Introdution

The Cal-Adapt API is a great way to get rasters, because you can specify exactly the area you want, the climate variable(s) you want, and the time frame you want. However raster files are inherently large, and there’s an upper limit on how large of an area you get with one call. Hence we need some strategies to download and work with rasters for large areas (such as the state of California).

This vignette outlines an approach for downloading and working with rasters for large areas. The essence of the strategy is to 1) downloading rasters in a series of blocks that collectively cover the entire area-of-interest, and 2) mosaic the individual blocks to get one seamless raster. We’ll also see how you can combine multiple 3D mosaiced rasters into a single six-dimensional raster, as explained in Part 2, and use parallel processing to speed up pixelwise operations.

But first…

Downloading NetCDF Files

An alternative to downloading rasters through the API is to simply download the source NetCDF files from the Cal-Adapt Data Server. NetCDF files for the full extent of Cal-Adapt’s LOCA downscaled data at a daily time scale are available for download by FTP/HTTP. You can import NetCDF files into R using stars::read_stars() as well as other packages. caladaptr does not provide any functions or support for the original NetCDF data.


NetCDF files for the full extent of Cal-Adapt’s LOCA downscaled climate data are available for download from the Cal-Adapt Data Server

Break-up a large area-of-interest into blocks

To illustrate working with large areas, in this example we’ll download TIFs for 50 years of annual precipitation data for several scenarios and GCMs, and the entire state of California.

First load packages:

We begin by importing the state boundary:

ca_bnd_url <- "https://raw.githubusercontent.com/ucanr-igis/caladaptr-res/main/geoms/ca_bnd.geojson"
ca_bnd_sf <- st_read(ca_bnd_url, quiet = TRUE)
tm_shape(ca_bnd_sf) + tm_borders() + tm_grid(labels.show = TRUE, lines = FALSE)

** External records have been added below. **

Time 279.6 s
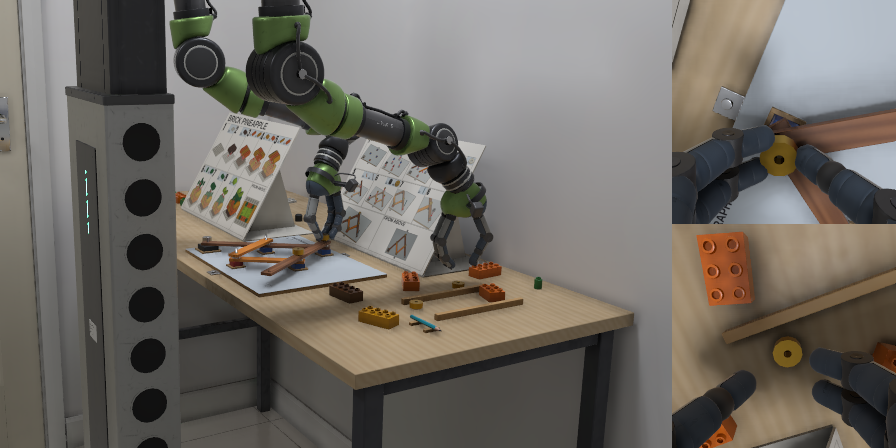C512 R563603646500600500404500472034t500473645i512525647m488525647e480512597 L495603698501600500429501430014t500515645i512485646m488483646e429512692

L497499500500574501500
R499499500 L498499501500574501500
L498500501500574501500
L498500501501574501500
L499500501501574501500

The entire state is far too big to use in an API call, but we can break it up into blocks that are 20,000 mi2 or less using ca_biggeom_blocks():

ca_bnd_blocks_sf <- ca_biggeom_blocks(ca_bnd_sf)

tm_shape(ca_bnd_sf) +
  tm_borders(col = "gray") +
  tm_shape(ca_bnd_blocks_sf) +
  tm_borders(col = "red") +
  tm_text("id")

Download TIFs

The first step to download TIFs is to construct an API request. We’ll make a request for yearly precipitation totals for 50 years, 2 emissions scenarios, and 4 GCMs:

## Create a CAP
ca_pr_cap <- ca_loc_sf(loc = ca_bnd_blocks_sf, idfld = "id") %>%
  ca_gcm(gcms[1:4]) %>%
  ca_period("year") %>%
  ca_cvar("pr") %>%
  ca_scenario(c("rcp45", "rcp85")) %>%
  ca_years(start = 2050, end = 2099)

ca_pr_cap %>% ca_preflight(check_for = "getrst")
#> General issues
#>  - none found
#> Issues for downloading rasters
#>  - none found


Next we download the TIFs by calling ca_getrst_stars(). This may take a few minutes, but we don’t have to monitor it.


TIP: A good practice when downloading large amounts of data is to be mindful where it gets saved, and use overwrite = FALSE so you don’t download the same raster twice. If you’re downloading data for several projects / locations, create a data download directory for each one so the TIFs for blocked areas don’t get mixed up.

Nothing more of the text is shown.